Further Light Magazine

Further Light Magazine

Aslan or Qslan? Insights into Latter-day Saint Cosmology from the Sci-fi/Fantasy Divide

Is advanced science indistinguishable from theology?

Jeffrey Thayne's avatar
Jeffrey Thayne
Jun 09, 2026
∙ Paid

Imagine, if you will, that you are watching an episode of a mythical ninth season of Star Trek: The Next Generation. The starship Enterprise orbits an unusual planet that is populated by some scattered humanoid civilizations at a medieval stage of technological development and a thriving community of talking animals, centaurs, and dwarfs. These animals and mythological creatures worship a benevolent talking lion they call Aslan, who—in the climatic scene of the episode—appears to the crew of the Enterprise. He commends Captain Jean-Luc Picard for his ethical leadership, gently scolds Commander Riker (for something or other), and has a reassuring conversation with Data.
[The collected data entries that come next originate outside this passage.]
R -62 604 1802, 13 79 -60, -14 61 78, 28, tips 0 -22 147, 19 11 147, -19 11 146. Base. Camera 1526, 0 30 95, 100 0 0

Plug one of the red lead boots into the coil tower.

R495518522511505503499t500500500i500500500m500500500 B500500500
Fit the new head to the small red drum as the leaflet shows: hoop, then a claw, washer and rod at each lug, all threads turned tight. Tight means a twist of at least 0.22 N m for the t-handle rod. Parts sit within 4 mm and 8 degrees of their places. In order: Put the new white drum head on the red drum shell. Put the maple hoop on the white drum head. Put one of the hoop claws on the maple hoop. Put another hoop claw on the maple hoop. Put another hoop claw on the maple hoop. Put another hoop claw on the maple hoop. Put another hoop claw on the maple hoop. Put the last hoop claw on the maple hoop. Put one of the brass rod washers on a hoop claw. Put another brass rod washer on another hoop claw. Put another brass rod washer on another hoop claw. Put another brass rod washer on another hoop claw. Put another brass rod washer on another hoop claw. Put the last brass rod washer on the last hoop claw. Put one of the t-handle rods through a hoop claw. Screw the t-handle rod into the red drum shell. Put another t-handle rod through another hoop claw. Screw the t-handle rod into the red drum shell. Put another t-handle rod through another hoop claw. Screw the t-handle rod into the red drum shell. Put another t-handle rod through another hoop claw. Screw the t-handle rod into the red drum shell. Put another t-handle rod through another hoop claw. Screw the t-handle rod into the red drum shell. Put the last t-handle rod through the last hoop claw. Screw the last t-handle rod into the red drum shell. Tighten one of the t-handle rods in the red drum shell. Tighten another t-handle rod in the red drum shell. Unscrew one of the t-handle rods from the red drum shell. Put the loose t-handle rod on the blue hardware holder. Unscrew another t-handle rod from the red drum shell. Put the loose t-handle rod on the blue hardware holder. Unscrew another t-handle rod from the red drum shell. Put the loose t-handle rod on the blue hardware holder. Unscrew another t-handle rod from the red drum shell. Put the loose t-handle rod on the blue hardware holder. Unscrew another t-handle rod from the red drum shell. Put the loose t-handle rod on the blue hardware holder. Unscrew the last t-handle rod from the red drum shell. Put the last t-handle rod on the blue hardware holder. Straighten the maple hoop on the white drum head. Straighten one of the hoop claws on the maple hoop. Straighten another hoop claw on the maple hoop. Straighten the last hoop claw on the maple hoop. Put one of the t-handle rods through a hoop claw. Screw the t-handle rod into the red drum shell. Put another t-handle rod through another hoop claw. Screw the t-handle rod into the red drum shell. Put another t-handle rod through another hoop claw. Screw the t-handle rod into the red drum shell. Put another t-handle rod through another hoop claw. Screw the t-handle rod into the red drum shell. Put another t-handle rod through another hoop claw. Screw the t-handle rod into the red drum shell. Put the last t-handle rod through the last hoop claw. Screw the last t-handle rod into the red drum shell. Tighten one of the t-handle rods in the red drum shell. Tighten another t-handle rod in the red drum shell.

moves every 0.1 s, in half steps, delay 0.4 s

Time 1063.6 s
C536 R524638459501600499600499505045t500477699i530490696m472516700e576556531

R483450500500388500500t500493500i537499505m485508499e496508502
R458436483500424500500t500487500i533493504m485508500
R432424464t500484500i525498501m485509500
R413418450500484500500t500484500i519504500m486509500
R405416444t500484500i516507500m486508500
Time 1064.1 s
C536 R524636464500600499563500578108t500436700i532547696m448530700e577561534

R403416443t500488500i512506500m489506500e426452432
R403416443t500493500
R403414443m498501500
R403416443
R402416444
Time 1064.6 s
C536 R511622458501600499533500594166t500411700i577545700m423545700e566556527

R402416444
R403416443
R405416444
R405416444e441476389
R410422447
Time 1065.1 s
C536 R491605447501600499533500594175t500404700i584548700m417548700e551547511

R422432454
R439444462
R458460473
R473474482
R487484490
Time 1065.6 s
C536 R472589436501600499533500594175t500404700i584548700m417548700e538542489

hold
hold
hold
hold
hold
Of course, Picard and his crew discover that this quasi-divine figure is a member of the Q—which, in Star Trek canon, are a near omnipotent race of beings that, with a snap of their fingers, can reconfigure reality to their whims. This particular Q has taken the form of a lion, populated the planet with talking animals, and behaves indistinguishably from the character in CS Lewis’s story. To differentiate him from Aslan, let’s call him Qslan.
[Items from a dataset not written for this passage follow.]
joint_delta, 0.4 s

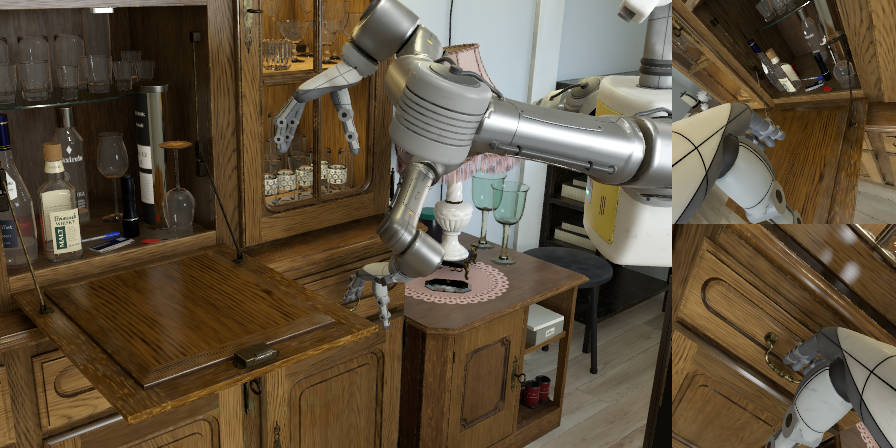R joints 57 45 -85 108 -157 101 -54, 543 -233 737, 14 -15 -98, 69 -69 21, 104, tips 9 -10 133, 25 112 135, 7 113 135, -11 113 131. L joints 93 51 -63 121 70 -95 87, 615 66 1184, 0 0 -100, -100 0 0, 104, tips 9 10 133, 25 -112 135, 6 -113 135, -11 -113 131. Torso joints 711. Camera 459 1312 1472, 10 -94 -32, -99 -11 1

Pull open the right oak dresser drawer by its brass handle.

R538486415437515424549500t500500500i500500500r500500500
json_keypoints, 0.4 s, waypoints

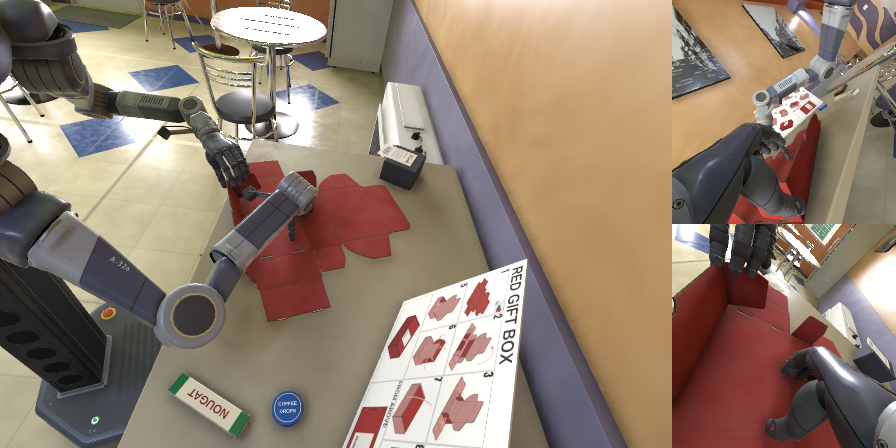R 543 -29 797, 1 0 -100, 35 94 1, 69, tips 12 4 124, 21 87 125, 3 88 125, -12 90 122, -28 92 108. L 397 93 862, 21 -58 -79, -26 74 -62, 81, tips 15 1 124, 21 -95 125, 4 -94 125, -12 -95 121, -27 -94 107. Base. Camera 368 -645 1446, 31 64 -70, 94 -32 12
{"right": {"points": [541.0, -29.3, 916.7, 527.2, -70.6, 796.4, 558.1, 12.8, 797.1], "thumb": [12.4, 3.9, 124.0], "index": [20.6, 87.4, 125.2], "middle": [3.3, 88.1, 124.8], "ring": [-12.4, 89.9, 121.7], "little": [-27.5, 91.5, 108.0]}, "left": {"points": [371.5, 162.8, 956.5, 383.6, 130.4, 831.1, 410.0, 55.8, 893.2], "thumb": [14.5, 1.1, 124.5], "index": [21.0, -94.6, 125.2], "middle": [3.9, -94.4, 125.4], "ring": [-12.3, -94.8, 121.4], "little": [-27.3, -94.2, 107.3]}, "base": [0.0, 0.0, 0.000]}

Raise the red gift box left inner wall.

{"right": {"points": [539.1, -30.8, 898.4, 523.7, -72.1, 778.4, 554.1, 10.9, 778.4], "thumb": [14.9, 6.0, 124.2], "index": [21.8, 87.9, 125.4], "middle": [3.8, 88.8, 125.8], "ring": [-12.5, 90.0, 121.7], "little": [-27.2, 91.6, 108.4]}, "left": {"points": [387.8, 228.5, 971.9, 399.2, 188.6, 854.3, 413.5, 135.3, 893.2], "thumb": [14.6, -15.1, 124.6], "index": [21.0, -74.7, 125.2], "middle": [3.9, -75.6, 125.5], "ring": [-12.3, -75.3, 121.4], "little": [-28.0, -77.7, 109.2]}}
The question this hypothetical episode raises for its viewers is this: Is Qslan the same thing as Aslan? He has the form of (and behaves indistinguishably from) Aslan. Is that enough?

Our answer is no (and we suspect yours is too). The universe in which Aslan is the moral sovereign of Narnia is simply not the same universe in which Jean-Luc Picard commands the Enterprise. Any encounter with a Q pretending to be Aslan is and will always be just that: a mimicry. Further, any encounter between Captain Picard and the real and actual Aslan would fundamentally change the Star Trek universe: it would no longer be Star Trek, but only an alt-universe mimicry of it.
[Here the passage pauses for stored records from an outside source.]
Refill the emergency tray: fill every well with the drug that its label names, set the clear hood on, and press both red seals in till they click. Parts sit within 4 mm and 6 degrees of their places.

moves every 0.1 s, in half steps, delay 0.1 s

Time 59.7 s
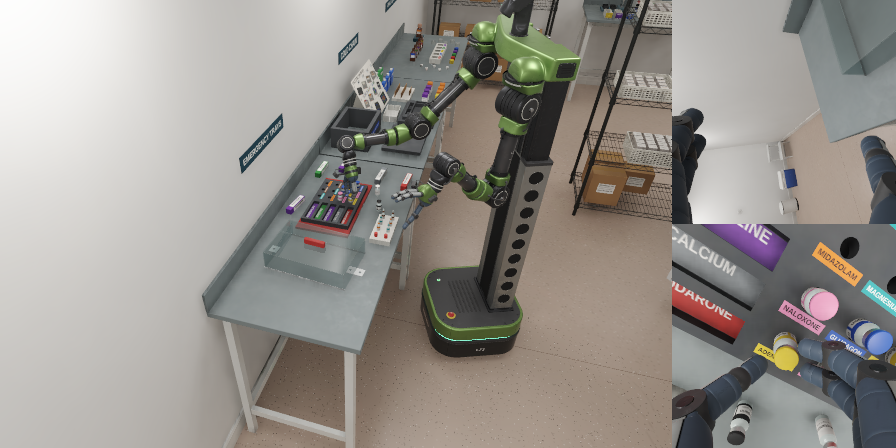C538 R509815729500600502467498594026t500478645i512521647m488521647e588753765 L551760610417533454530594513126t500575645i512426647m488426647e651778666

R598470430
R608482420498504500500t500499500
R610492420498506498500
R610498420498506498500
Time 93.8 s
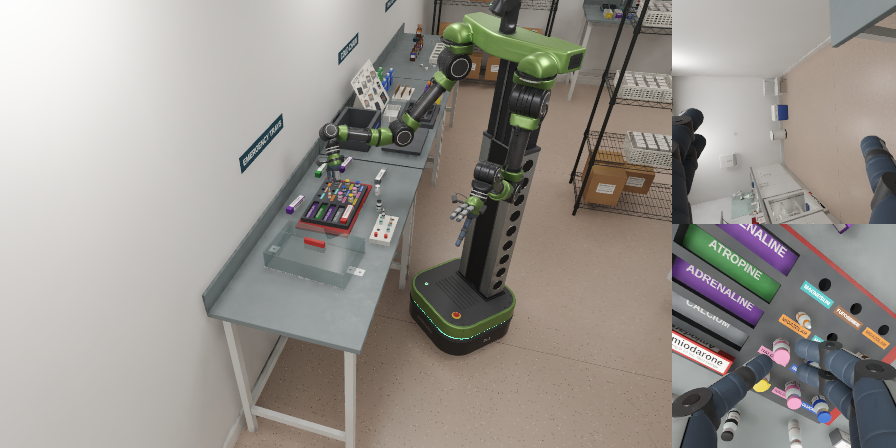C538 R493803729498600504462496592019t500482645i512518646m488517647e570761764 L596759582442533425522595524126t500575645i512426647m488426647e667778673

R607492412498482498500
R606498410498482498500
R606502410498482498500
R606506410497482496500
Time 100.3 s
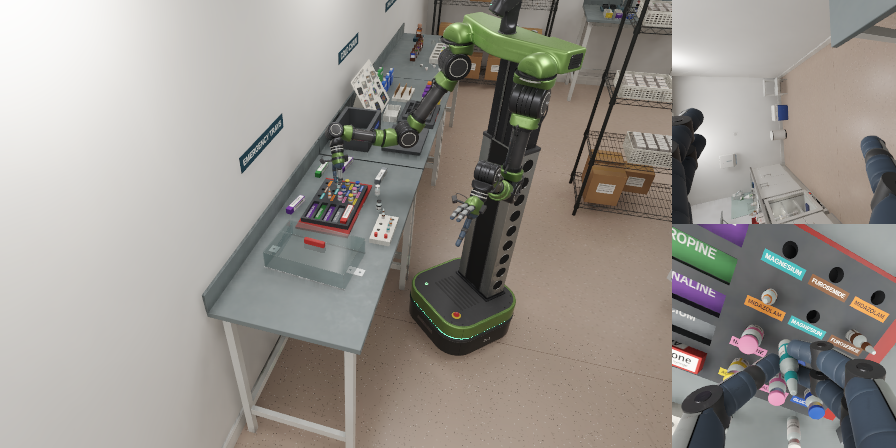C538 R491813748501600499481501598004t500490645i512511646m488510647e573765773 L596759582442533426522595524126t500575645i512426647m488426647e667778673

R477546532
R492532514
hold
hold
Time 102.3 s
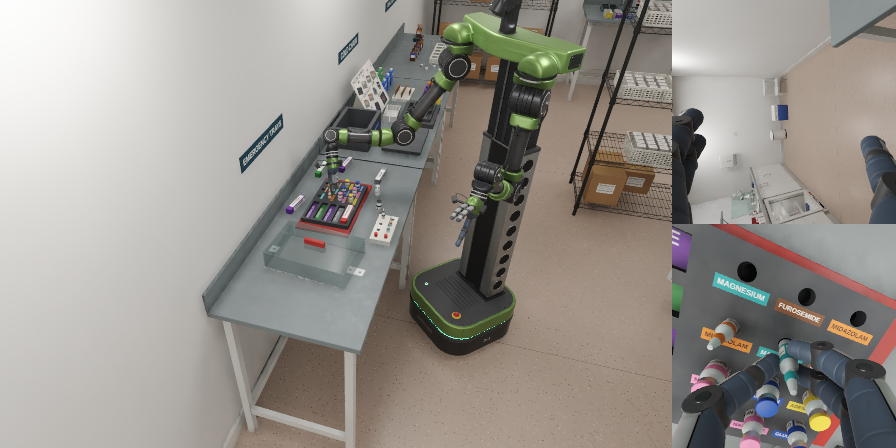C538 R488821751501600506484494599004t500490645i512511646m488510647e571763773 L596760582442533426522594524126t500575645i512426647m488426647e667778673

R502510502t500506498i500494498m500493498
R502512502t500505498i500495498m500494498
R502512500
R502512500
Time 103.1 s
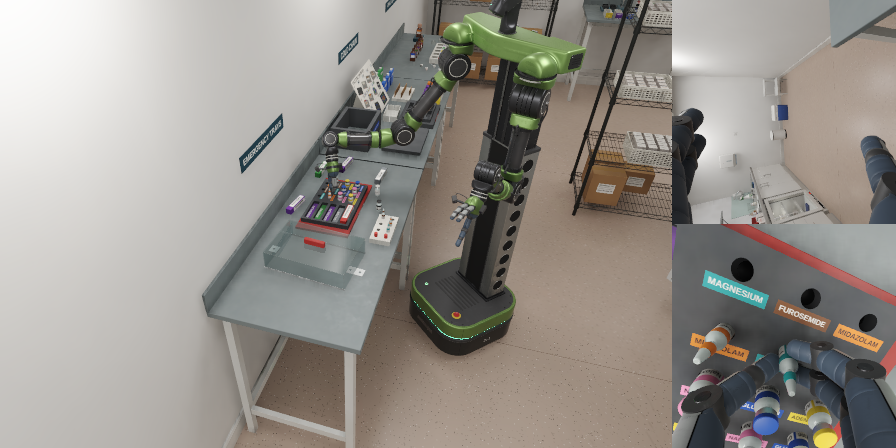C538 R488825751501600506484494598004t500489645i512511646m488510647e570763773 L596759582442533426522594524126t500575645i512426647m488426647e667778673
We think this situation is a good proxy for why some people reject Latter-day Saints’ claims to be Christian. In their minds, our Jesus talks like their Jesus, acts like their Jesus, but is, like Qslan, a mimicry. To understand why (and why Qslan isn’t Aslan), it is useful to understand what makes the Star Trek universe fundamentally different from the Narnia universe—and what makes science fiction different from fantasy, on a fundamental level.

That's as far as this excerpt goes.